En ces temps de disette cinématographique, l'année 2015 (surtout son versant US) démarre plutôt bien. Les raisons d'adorer Inherent Vice sont tellement nombreuses que je suis désolé de la froideur avec laquelle le film est reçu.
Je n'ai pas vu un film aussi beau et puissant formellement depuis de longs mois. PTA s'est emparé de l'univers de Thomas Pynchon avec une aisance qui force le respect (quand on connait l'oeuvre de l'écrivain américain, réputée inadaptable). Il déploie des équivalences formelles à la narration pynchonienne en forme de marabout-de-ficelle sans pour autant exclure le spectateur (on ne comprend pas tous les ressorts de l'intrigue sans jamais que le film ne s'empêtre dans cette histoire invraisemblable). La résolution de l'enquête se fait par la collecte de témoignages d'une galerie hétéroclite de personnages qui seront autant d'étapes du dénouement pour le détective très décontracté et envapé incarné par Joaquin Phoenix, à la lisière de l'hallucination ou de la paranoïa. Doc Sportello se contente d'aller sur les lieux au hasard de ces rencontres et d'échafauder des hypothèses improbables...
Autre raison d'adorer le film, la véritable performance de Joaquin Phoenix dont la technique impressionne, tout en mimiques et rictus, en gestes hagards dans une pantomime qui invente un nouveau burlesque et témoigne de l'excellence de son jeu.
Le film est aussi une comédie vraiment hilarante (qui rappelle The Big Lebowski mais en plus incongru) qui s'appuie sur cette galerie de personnages baroques et déjantés et un sens du timing très sûr de ces effets (qui rappelle Punch Drunk Love). La mise en scène et le style de PTA épousent avec un naturel confondant (on ne sent pas la technique qui pesait sur la réussite de The Master par ex) les situations les plus délirantes et produisent une jouissance chez le spectateur rarement éprouvée ces derniers temps (la longue scène avec Martin Short est particulièrement époustouflante).

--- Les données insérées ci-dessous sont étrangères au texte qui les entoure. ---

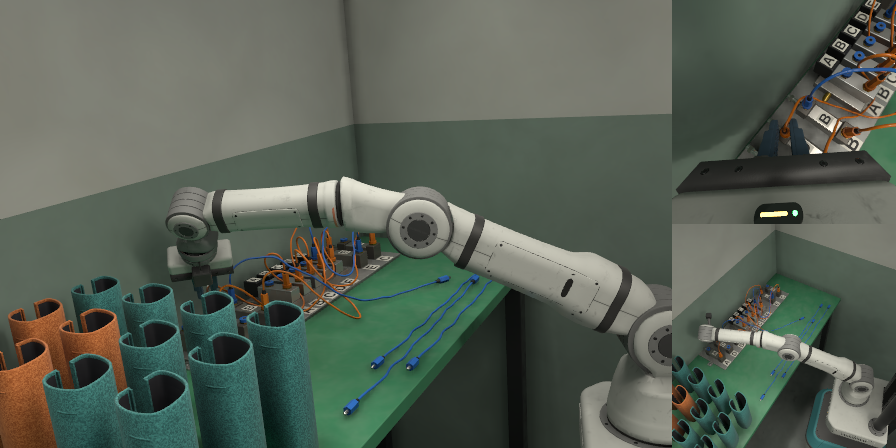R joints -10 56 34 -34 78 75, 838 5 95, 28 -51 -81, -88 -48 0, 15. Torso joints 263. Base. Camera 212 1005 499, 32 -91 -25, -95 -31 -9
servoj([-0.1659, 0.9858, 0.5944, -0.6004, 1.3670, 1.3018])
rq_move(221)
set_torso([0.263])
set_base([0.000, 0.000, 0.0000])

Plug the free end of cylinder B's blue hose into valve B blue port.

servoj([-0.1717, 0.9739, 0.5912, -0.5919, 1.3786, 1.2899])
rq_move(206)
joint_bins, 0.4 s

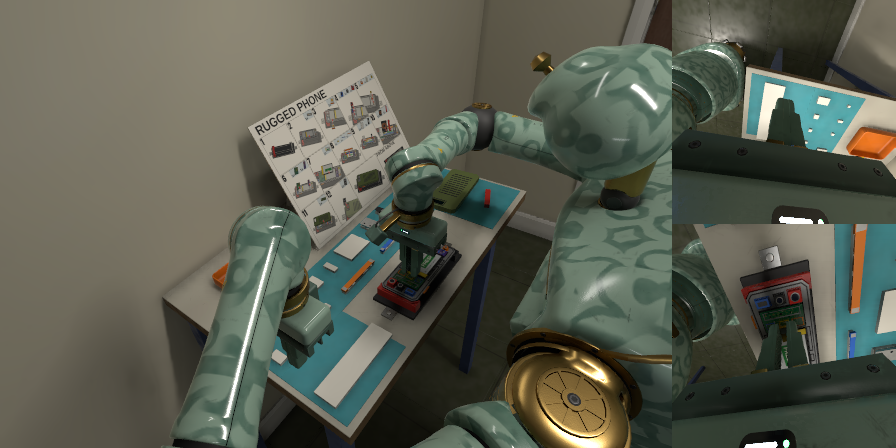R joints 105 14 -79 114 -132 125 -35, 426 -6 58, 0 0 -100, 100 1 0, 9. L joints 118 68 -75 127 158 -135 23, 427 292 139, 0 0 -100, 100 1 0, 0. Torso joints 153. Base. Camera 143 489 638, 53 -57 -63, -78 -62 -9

Enfin, cette métaphore du rêve soixante-huitard qui a finalement échoué à prolonger le summer of love, est un film d'une grande mélancolie, travaillé par les regrets d'une époque révolue et pourtant pas si lointaine. Il atteint alors à certains moments des sommets d'émotion et de gravité (le flash back sur une journée parfaite entre Doc et Shasta - incarnée par la magnétique Katherine Waterston -).
Le grand PTA de Magnolia est de retour.